現代文・小論文のネタ 其の五

〈地球温暖化〉

二〇〇〇年アメリカ大統領選挙、共和党ジョージ・ブッシュと民主党アル・ゴアは大接戦を演じ、「不透明な真実」のままブッシュが当選しました。で、その後のドラマが始まります。

映画『華氏911』と『不都合な真実』と、両者はスクリーンでも主役を演じることになります。アメリカという国は政治であれ、文化であれ、「光と影」のコントラストが非常に明確なように思われるのですが、その点でも好対照をなす二人であったわけです。

温暖化対策、平和に直結

ゴア氏らにノーベル賞

地球温暖化(気候変動)は世界が緊急に対処すべき問題だと科学的データに基づき主張し続けてきた国連の「気候変動に関する政府間パネル(IPCC)」と、アル・ゴア前副大統領がノーベル平和賞に選ばれたことは決して意外ではない。

 地球温暖化が世界平和を脅かすことは国際社会では共通認識となっている。温暖化に伴う異常気象や海面上昇は食糧危機を増幅し、国土を奪うことで大量の「環境難民」を生み出す恐れがあるからだ。

 二〇〇八年からはいよいよ、京都議定書に基づいて日本など先進国が公約した温暖化ガスの排出削減目標を達成しなければならない「約束期間」に入る。

 今年四月には、国連安全保障理事会が温暖化問題を初めて討議テーマにとり上げ、当時の英外相は「気候安全保障」という言葉を使い、安全保障の観点から各国の行動を促した。先月には国連の潘基文(パンギムン)事務総長の呼びかけで、温暖化問題を首脳レベルで話し合う会合も開かれたばかりだ。この時期の平和賞決定は強いメッセージ性を持つ。

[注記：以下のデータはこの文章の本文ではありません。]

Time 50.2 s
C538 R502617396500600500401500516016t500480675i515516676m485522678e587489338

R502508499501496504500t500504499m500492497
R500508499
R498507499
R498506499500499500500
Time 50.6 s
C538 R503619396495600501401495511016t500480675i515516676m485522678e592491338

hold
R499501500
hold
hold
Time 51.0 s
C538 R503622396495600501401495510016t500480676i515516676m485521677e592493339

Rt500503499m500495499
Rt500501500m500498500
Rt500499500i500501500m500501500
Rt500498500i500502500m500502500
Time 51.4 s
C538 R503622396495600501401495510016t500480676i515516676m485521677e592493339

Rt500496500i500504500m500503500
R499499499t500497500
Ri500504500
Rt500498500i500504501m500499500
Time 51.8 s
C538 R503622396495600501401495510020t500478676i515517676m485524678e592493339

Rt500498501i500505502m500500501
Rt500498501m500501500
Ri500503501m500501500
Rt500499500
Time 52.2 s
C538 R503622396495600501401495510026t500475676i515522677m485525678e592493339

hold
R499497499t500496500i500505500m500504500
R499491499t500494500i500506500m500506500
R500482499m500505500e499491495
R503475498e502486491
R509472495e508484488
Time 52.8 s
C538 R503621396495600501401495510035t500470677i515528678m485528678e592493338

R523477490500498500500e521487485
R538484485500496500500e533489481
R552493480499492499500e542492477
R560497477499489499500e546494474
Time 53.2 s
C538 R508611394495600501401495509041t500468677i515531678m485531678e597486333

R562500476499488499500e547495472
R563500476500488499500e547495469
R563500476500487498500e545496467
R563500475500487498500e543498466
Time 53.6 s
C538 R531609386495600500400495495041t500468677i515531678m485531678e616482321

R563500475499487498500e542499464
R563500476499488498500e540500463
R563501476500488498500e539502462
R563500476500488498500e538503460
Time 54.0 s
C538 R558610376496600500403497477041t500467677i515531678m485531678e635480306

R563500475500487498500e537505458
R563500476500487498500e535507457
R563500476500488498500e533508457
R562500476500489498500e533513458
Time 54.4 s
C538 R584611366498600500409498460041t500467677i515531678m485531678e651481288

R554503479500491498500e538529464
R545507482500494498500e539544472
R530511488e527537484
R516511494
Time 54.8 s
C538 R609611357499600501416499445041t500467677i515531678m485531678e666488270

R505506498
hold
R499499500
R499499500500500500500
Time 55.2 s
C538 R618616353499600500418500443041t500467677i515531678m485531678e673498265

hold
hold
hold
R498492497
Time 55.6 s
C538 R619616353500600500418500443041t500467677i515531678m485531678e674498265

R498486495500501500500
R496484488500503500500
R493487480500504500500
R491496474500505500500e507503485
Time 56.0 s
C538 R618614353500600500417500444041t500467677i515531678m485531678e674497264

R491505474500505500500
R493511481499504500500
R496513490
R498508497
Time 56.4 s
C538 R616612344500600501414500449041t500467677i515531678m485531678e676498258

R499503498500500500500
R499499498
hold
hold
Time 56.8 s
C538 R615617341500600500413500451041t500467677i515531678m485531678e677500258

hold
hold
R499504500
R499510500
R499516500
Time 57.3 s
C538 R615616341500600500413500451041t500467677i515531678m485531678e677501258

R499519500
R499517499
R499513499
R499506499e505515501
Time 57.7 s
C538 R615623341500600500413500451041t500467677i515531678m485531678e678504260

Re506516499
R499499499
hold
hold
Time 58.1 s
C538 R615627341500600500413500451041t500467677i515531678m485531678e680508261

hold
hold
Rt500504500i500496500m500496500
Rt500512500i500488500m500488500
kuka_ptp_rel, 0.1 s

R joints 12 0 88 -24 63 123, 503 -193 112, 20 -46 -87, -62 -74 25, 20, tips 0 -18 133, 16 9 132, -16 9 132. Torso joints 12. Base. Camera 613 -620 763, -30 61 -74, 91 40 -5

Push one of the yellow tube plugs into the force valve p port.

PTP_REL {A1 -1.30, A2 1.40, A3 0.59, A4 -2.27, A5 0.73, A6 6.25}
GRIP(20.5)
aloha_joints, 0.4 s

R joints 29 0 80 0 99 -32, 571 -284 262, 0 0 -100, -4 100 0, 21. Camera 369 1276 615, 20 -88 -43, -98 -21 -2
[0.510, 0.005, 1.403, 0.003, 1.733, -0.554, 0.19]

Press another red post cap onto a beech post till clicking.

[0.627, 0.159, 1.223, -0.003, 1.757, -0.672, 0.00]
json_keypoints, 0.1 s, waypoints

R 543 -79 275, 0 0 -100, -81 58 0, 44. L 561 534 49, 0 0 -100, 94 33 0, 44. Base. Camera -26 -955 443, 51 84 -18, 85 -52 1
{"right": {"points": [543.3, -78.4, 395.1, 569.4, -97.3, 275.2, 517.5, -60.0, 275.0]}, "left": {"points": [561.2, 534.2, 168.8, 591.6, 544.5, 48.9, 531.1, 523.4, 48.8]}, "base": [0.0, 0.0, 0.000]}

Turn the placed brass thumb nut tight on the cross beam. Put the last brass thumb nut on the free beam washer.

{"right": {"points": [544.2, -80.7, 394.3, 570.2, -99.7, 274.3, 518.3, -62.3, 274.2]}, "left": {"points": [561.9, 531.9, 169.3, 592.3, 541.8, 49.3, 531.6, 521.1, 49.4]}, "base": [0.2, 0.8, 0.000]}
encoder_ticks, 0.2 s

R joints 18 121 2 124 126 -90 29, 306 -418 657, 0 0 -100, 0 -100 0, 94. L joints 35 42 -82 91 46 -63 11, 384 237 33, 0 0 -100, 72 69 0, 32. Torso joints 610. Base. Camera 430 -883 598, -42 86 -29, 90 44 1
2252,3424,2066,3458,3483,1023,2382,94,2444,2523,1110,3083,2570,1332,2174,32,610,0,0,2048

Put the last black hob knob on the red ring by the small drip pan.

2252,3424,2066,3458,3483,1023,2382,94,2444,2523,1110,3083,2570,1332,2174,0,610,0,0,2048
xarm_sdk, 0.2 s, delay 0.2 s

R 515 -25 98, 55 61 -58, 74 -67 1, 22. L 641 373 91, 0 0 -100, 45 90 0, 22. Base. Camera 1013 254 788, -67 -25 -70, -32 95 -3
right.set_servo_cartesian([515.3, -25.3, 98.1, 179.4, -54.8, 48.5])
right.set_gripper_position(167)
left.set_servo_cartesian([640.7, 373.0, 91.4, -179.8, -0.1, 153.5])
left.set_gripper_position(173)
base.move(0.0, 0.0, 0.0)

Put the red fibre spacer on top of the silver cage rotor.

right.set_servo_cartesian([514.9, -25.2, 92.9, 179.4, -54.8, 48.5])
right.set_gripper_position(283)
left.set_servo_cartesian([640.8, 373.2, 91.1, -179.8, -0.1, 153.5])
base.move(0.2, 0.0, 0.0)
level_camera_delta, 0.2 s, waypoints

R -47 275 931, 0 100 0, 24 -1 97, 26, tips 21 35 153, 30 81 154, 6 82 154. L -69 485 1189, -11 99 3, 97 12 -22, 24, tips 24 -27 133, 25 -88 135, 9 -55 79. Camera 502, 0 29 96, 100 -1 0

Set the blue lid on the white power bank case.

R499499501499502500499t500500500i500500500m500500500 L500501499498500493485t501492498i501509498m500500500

 IPCCは科学者と行政官が同じテーブルについて共通認識を探る先例のない組織として発足。これまで発表した報告書は温暖化をめぐる国際交渉の前提となる科学データを提供し京都議定書を生む土台ともなった。

 一九九七年、京都議定書の採択に向けた交渉が暗礁に乗り上げた時、当時米副大統領だったゴア氏が京都の会議に乗り込み合意に導いた。大統領選に敗れた後は温暖化問題の講演で世界を行脚(あんぎゃ)した。巨大なスクリーンとクレーンを使い、視覚的な効果を高めた講演は彼の話術も相まって共感を集め、米国の世論を動かしたとされる。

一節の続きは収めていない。